Write down two subtraction statements that are equivalent to each addition statement.
| a. 9 + 5 = 14 | b. 2 + 21 = 23 |
We can use the equivalency of subtraction and addition equations to form a new approach for solving subtraction problems.
Subtract \(18-14\) using a missing addend approach.
Solution
Here, we will use a ? to indicate the value we are trying to find.
\(18-14 = ?\) is the same as \(14 + ? = 18\). Most adults quickly see that \(14+4 = 18\). But even if you were a child just learning addition, you could count on your fingers to find that fact. So, \(18-14 = 4\)
Try the next subtraction problems.
Perform the following subtraction problems by employing the missing addend approach. Fill in the blanks
| a. 9 – 7 = ____ because _____________ |
| b. 13 – 6 = ____ because _____________ |
| c. 88 – 8 = ____ because ______________ |
| d. 70 – 14 = ____ because _____________ |
As before, let's put ourselves in the position of children by trying to do the same thing in different bases.
Calculate \(143_{\text{six}} – 51_{\text{six}}\) using a missing addend approach.
Solution
First, \(143_{\text{six}} – 51_{\text{six}} = ?\) is equivalent to \(51_{\text{six}} + ? = 143_{\text{six}}\). Let's do this a little bit at a time.
\(51_{\text{six}} + 2_{\text{six}} = 53_{\text{six}}\)
We now have the digit we want to have in the ones place. Now we need to get a 4 in the sixes place. That's a little difficult to do, so let's first just try for getting 0. To do this, we note that in base six, since 5 + 1 = 6, \(5_{\text{six}} + 1_{\text{six}} = 10_{\text{six}}\). So, we can now get that 0.
\(53_{\text{six}} + 10_{\text{six}} = 103_{\text{six}}\)
Notice that we got the 1 in the thirty-sixes place already! So, we truly only need to get the 4 in the sixes place now. In any base, adding something to 0 is easy.
\(103_{\text{six}} + 40_{\text{six}} = 143_{\text{six}}\)
So, combining our addends, we have \(2_{\text{six}} + 10_{\text{six}} + 40_{\text{six}} = 52_{\text{six}}\). This means \(51_{\text{six}} + 52_{\text{six}} = 143_{\text{six}}\), which means we now have our answer.
\(143_{\text{six}} – 51_{\text{six}} = 52_{\text{six}}\)
If you didn't follow that example, try reading it again but using base six blocks to model each step. Keep the numbers being added separate from the \(51_{\text{six}}\) so it's clear at the end what you added to the subtrahend to get the \(143_{\text{six}}\).
Using multibase blocks and a missing addend approach to perform the following operations.
- \(231_{\text{five}} – 140_{\text{five}}\)

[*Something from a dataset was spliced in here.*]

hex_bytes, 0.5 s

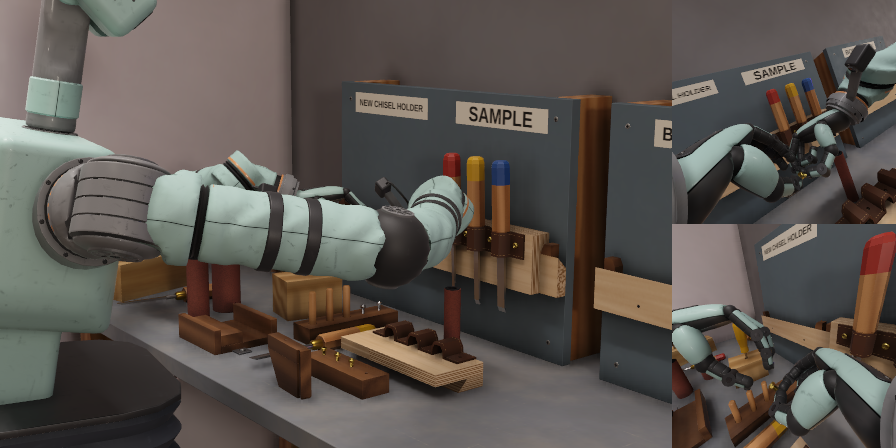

- \(100_{\text{two}} – 11_{\text{two}}\)
- \(135_{\text{twelve}} – T6_{\text{twelve}}\)
The missing addend approach is sometimes called the Additive (or Austrian) Algorithm. This approach is very useful for doing subtraction on a number line.
Symmetry
Note that 8 + 4 = 12 is equivalent to 12 = 8 + 4. This is an example of the Symmetric Property of Equality.
The Symmetric Property of Equality states that for any equation, if \(a = b\), then it is also true that \(b = a\).
Therefore, it is perfectly okay to write the four facts in the Missing Addends portion above as the following.
| 2 + 6 = 8 |
| 6 + 2 = 8 |
| 8 – 2 = 6 |
| 8 – 6 = 2 |
Use the symmetric property of equality to rewrite each equation.
| a. 7 – 3 = 4 | b. 9 – 1 = 8 |
We like symmetry. But we cannot assume everything that we like is true. Consider the following.
Is there a symmetric property of inequality? Explain.
Hint: An example of an inequality is \(4 < 9\).